Moros parve rifletterci, la mano al mento “Ricordo un giorno… ci fu un uomo da Matilda. Ben vestito. Lei lo accolse come un buon amico e mi chiamò. Disse che gli somigliavo, ma ero piccolo e non ci feci caso, pur incuriosito.” ammise. “Più grande chiesi notizie su mio padre, ma lei negò di non sapere nulla se non del suo viso e dei suoi attributi.” rise un po’ imbarazzato di parlare apertamente del tenore su cui vertevano i giudizi di sua madre.
Braccioforte sorrise, arruffandogli la testa bruna per smorzare il suo disagio; scomponendogli il ciuffo frontale.
“Ti sei fatto eroe di qualcuno! Ti fa’ onore.” non lesinò le parole, dandogli conforto.
“Come ti ho detto fu anche merito del carattere di Nicandro!” scherzò modesto delle lodi ricevute, mentre nel suo cuore affioravano mille ricordi che lo vedevano assieme al cugino e il suo viso prendeva ad illuminarsi.
“Scommetto che non ha il tuo!” ammise Braccioforte con volto disteso e tono ironico.
“Per questo andiamo d’accordo!” scherzò lui, poi quasi in sberleffo confidò “Faceva bene anche a me avere qualcuno accanto.”: avere il cugino tra le braccia lo faceva sentire meno solo e quel respiro così sottile e rilassato riempiva la sua notte con la dolcezza di una musica.
Braccioforte si alzò di slancio, stupendolo. Gli allungò la mano per aiutarlo “Perciò datti da fare. Pensa solo al tuo obiettivo!” gli rammentò il precedente monito.
Moros si alzò annuendo, concedendogli la mano; una mano piccola in confronto a quella che sembrava di un gigante.
Il suo obbiettivo.
Quanti ricordi riaffiorarono in lui a quelle parole.
“E dai sbrigati! E’ possibile che non tieni mai il mio passo e resti sempre indietro?” e le infinite scuse del cugino, di camminata meno spedita della sua in zoccoli, forse troppo grandi di taglia, in cui incespicava.
Il sentiero sempre uguale, procedeva serpentino lungo la foresta che vi faceva da margine, mentre ragazzetto ripeteva mille raccomandazioni saputello.
“Non mangiare i funghi colorati di rosso, anche se sono belli.”.
“Se vedi forestieri, non ti fidare e starne alla larga.”.
E ancora, un guarnito repertorio frutto delle paranoie di Matilda o orecchiate dai suoi frequentatori: per carità, alcune legittime.
“Segui il sentiero. Non ti addentrare da solo nella foresta perché potresti incontrare il lupo…”.
Fece una pausa, mentre aspettava Nicandro.
“Perché altrimenti ti mangerebbe in un sol boccone!” ammoniva decisamente impertinente. Sì, perché il lupo avrebbe mangiato solo Nicandro. Lui, non poteva comparire altrettanto, nella lista delle vivande?
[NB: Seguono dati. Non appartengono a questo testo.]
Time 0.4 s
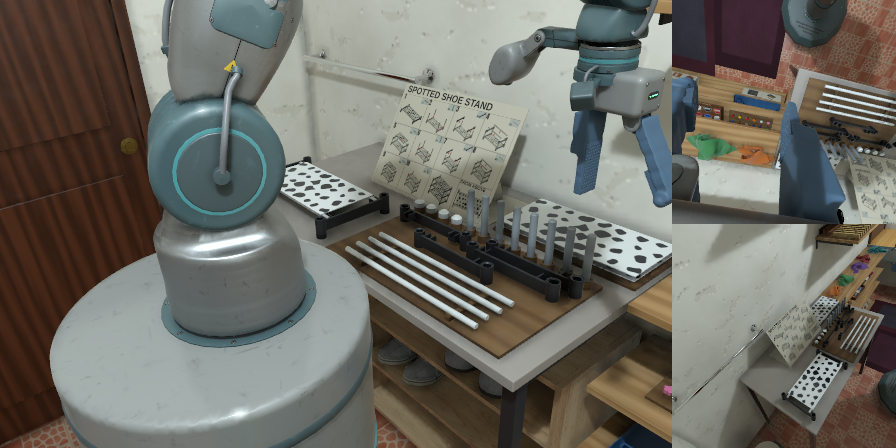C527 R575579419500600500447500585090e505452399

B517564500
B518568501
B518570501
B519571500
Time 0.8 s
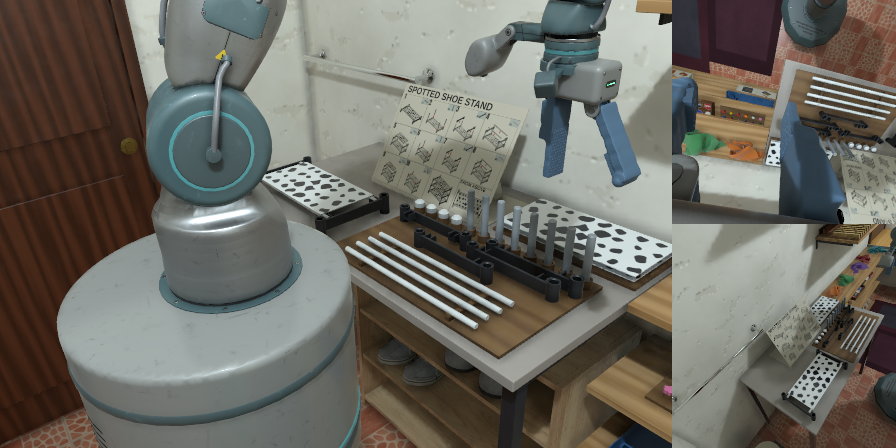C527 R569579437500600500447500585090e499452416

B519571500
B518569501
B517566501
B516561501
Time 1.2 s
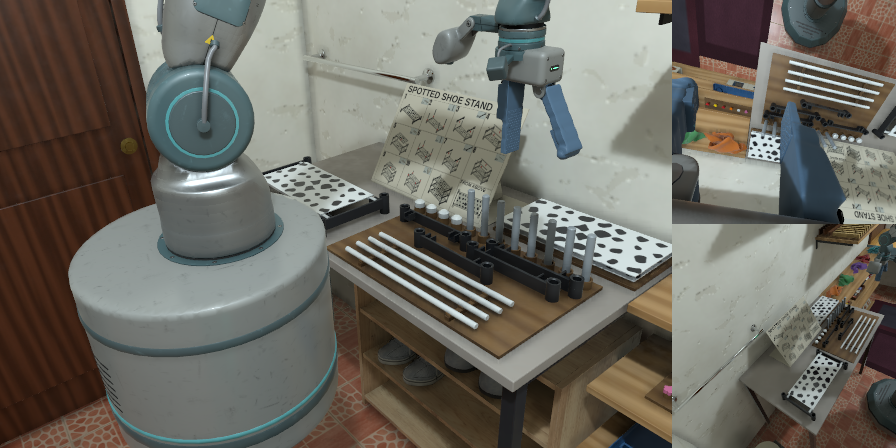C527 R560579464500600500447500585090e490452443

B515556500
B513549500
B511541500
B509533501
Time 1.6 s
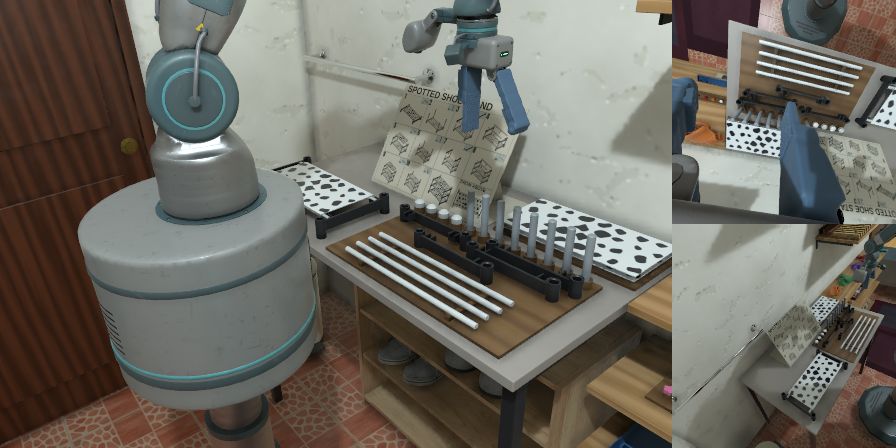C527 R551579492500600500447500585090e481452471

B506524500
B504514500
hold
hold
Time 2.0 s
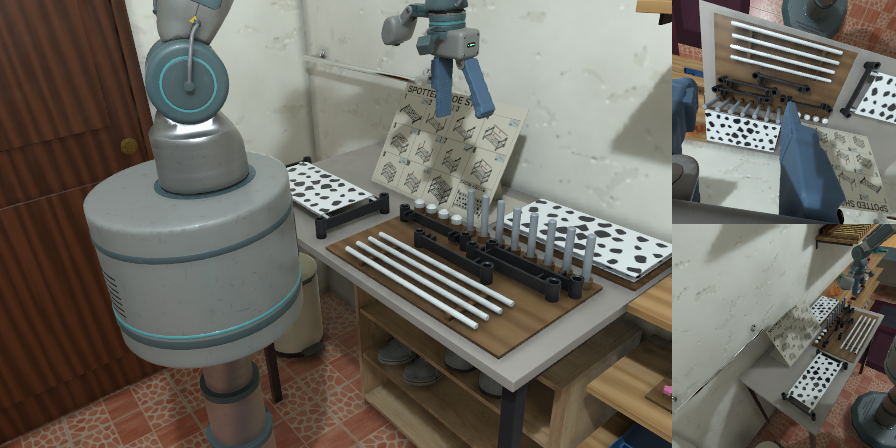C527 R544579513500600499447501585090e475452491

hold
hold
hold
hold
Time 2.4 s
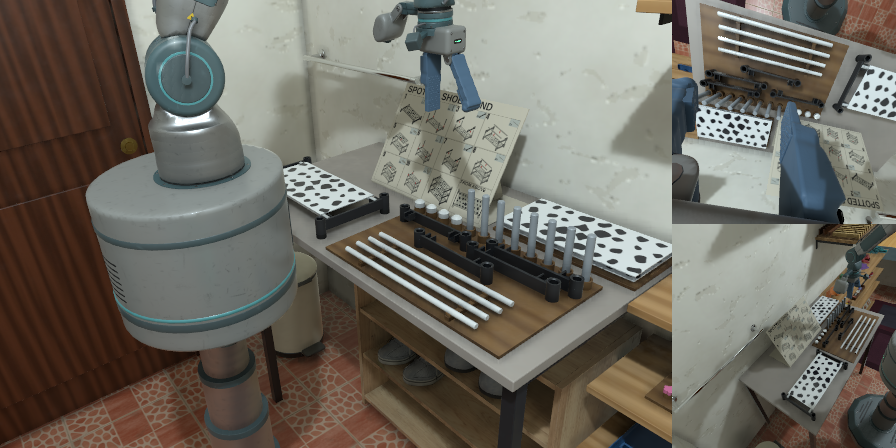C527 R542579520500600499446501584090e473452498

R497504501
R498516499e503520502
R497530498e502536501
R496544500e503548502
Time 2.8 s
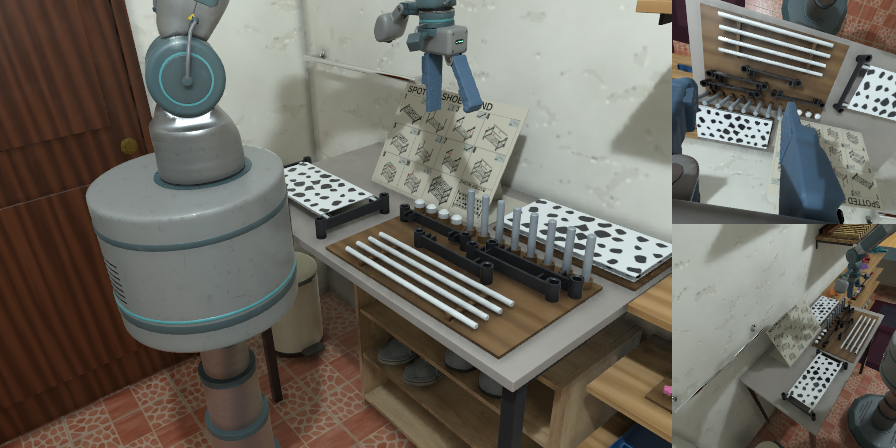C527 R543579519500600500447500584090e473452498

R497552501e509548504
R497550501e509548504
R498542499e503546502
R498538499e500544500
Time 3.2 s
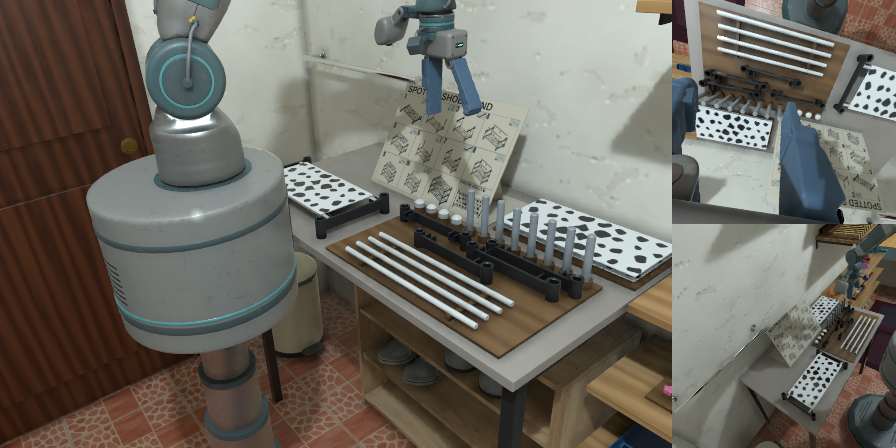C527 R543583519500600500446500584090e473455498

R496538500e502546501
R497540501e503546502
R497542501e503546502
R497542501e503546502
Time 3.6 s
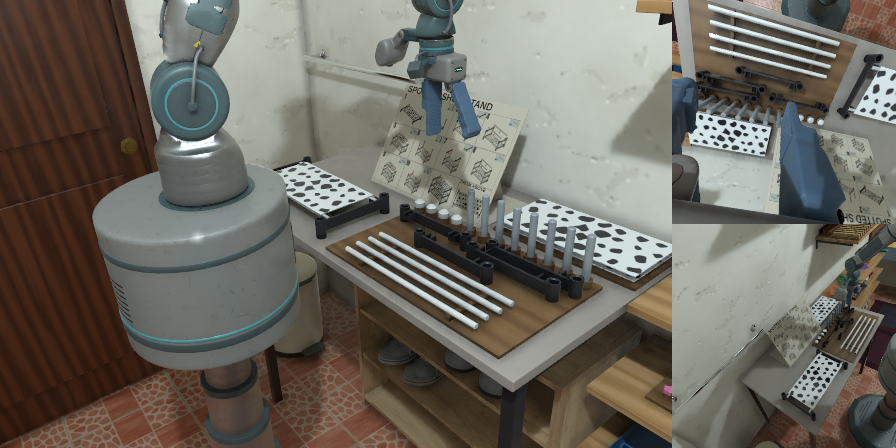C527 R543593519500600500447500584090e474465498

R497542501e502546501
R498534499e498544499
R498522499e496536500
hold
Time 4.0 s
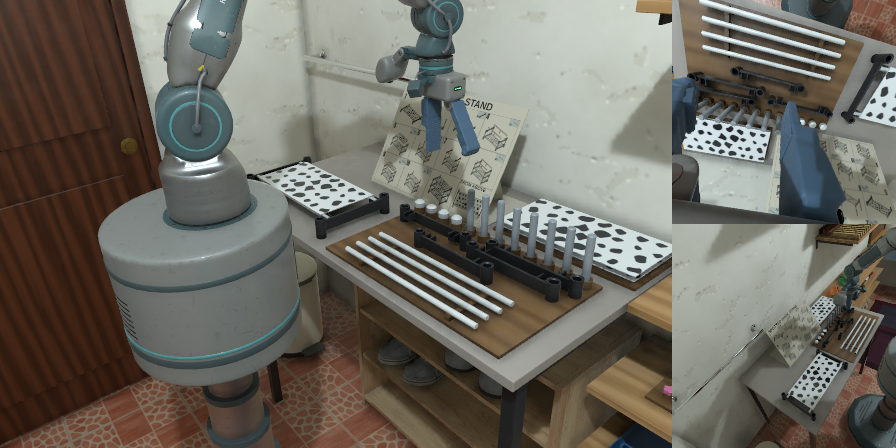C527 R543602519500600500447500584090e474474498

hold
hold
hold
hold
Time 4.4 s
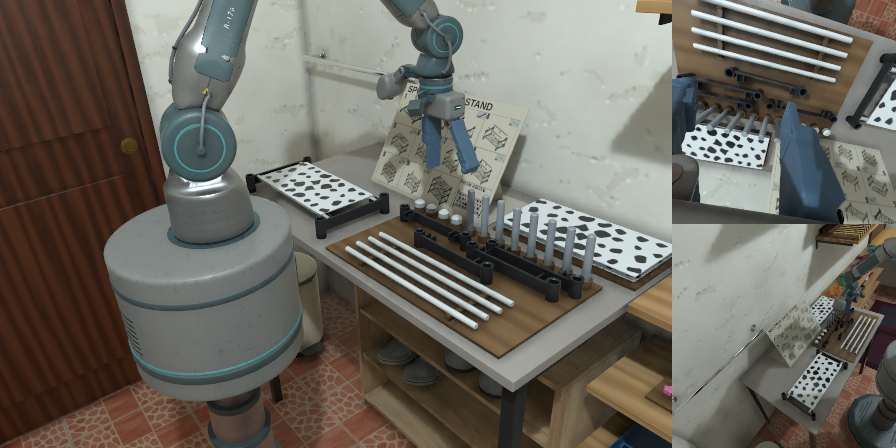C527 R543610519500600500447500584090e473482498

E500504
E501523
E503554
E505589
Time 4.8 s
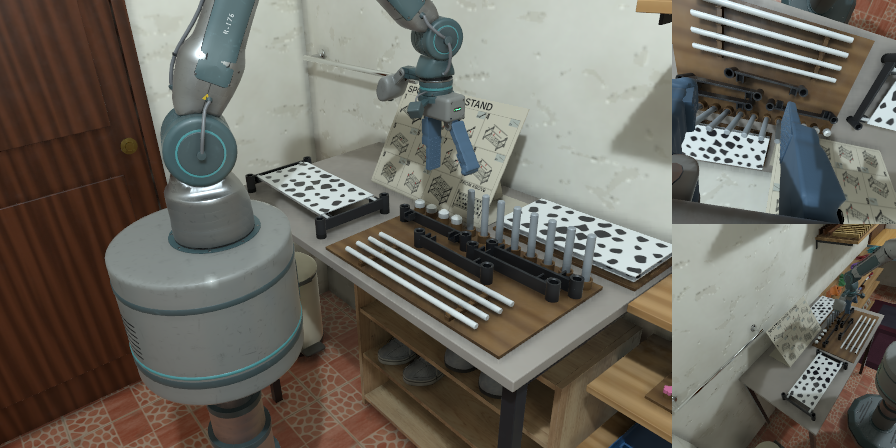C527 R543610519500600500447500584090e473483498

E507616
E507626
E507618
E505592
“Se procedi per la strada maestra sarai protetto…”.
“Dai taglia legna e dai cacciatori.” ripeteva a seguire Nicandro, prendendolo in giro: appuntando non ci fosse poi stata molta differenza, se il taglia legna in questione fosse stato Moros, ma concludendo a memoria l’epilogo da bravo allievo.
Così proseguivano lieti tra un “Aspettami!” e un altro.
“Se non ti sbrighi resterai nuovamente indietro!” argomentò nuovamente seccato.
Le gerle sulle spalle erano pesanti, ma quella di Moros decisamente più carica, larga e scomoda. Anche le sue spalle erano a pezzi, non faceva eccezione, eppure camminava!
Uno scoiattolo veloce era corso tra gli alberi, tra le fronde alte, veloce. La coda che sbucava e ne faceva intravedere i movimenti che si confondevano con lo sfondo bruno del fogliame. Una coda fulva e lunghissima, all’apparenza soffice e lanosa. Istintivamente Moros corse avanti al grido “Bellissimo! Uno scoiattolo!”.
Ristette. Immobile.
Intimò al cugino il silenzio col dito, solo bisbigliando “La regina del bosco.”.
Come un funambolo, una splendida volpe rossa se ne stava in equilibrio sopra alcuni tronchi d’albero caduti con in bocca un grosso e pasciuto roditore. Lo guardò con le iridi color ambra, quasi incuriosita.
Un corpo affusolato con zampe brevi. Il muso aguzzo con lunghe vibrisse sensoriali. I denti affilati e sporgenti che tenevano la preda in un morso deciso. Il pelo rosso arancio era brizzolato di scuro facendo risaltare la parte inferiore del muso bianca, con la tipica linea di demarcazione netta.
Attenta, teneva le orecchie triangolari dritte mentre la coda, lunga e folta, controbilanciava il corpo, concedendo un’immagine aggraziata.
Nonostante il rispetto reverenziale che provava, Moros sentì di promettere “Quella coda, ti terrebbe al caldo.”: l’estremità bianca che sembrava invitarlo.
“Potrebbe avere dei piccoli..” fu il veloce ammonimento di Nicandro.
Moros si sentì di poterlo ignorare; le spalle che si liberavano veloci della gerla, poggiandola cauto a terra; gli occhi alla volpe che continuava a fissarlo, rinsaldando il morso.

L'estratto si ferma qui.